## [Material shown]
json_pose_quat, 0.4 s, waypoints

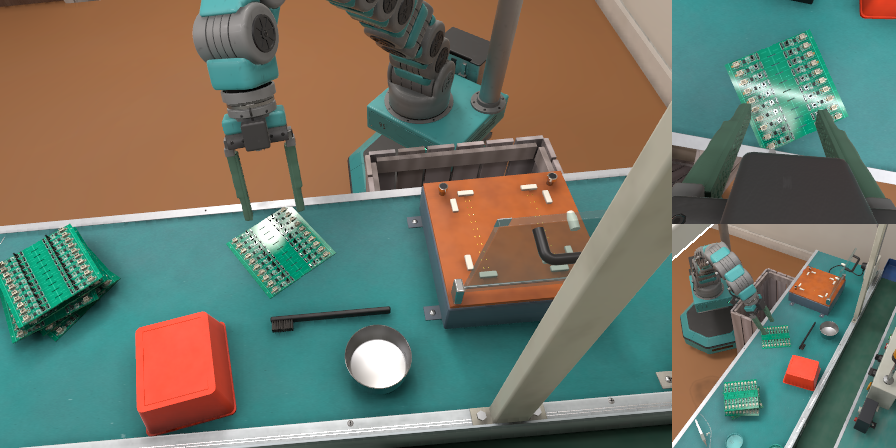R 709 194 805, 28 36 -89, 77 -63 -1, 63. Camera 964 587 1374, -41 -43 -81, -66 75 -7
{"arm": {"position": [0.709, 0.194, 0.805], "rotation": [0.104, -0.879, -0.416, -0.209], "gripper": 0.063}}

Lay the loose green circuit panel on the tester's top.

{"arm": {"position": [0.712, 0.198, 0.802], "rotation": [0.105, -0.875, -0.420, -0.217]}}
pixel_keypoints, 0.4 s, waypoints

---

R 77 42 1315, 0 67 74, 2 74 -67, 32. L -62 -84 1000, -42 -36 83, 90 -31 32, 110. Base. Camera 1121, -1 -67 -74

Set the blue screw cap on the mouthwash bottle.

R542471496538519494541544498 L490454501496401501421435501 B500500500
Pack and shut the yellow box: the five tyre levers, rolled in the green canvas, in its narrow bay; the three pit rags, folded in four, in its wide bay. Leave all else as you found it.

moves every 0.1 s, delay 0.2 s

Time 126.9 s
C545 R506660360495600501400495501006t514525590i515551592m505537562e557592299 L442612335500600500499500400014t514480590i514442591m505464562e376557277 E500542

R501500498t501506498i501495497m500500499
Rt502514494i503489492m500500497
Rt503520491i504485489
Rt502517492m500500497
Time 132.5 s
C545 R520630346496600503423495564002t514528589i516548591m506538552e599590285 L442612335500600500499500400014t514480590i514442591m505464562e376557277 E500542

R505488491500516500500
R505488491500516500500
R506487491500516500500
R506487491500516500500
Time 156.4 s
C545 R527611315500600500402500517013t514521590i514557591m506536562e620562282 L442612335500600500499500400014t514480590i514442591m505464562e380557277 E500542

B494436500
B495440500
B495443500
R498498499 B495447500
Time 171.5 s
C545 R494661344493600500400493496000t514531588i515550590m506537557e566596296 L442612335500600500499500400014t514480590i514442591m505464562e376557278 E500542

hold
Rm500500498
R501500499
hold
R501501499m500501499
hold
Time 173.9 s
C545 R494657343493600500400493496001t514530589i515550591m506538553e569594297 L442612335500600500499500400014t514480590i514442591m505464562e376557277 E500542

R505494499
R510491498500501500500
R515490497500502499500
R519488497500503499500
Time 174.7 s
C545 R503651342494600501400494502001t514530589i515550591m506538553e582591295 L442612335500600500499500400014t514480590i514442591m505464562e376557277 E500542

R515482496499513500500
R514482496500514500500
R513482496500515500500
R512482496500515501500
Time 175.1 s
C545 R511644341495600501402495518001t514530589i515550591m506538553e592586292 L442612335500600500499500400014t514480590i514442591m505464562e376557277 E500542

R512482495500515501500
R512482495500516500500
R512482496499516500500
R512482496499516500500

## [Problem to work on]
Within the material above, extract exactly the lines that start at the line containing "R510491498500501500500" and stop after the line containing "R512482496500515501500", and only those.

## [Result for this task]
R510491498500501500500
R515490497500502499500
R519488497500503499500
Time 174.7 s
C545 R503651342494600501400494502001t514530589i515550591m506538553e582591295 L442612335500600500499500400014t514480590i514442591m505464562e376557277 E500542

R515482496499513500500
R514482496500514500500
R513482496500515500500
R512482496500515501500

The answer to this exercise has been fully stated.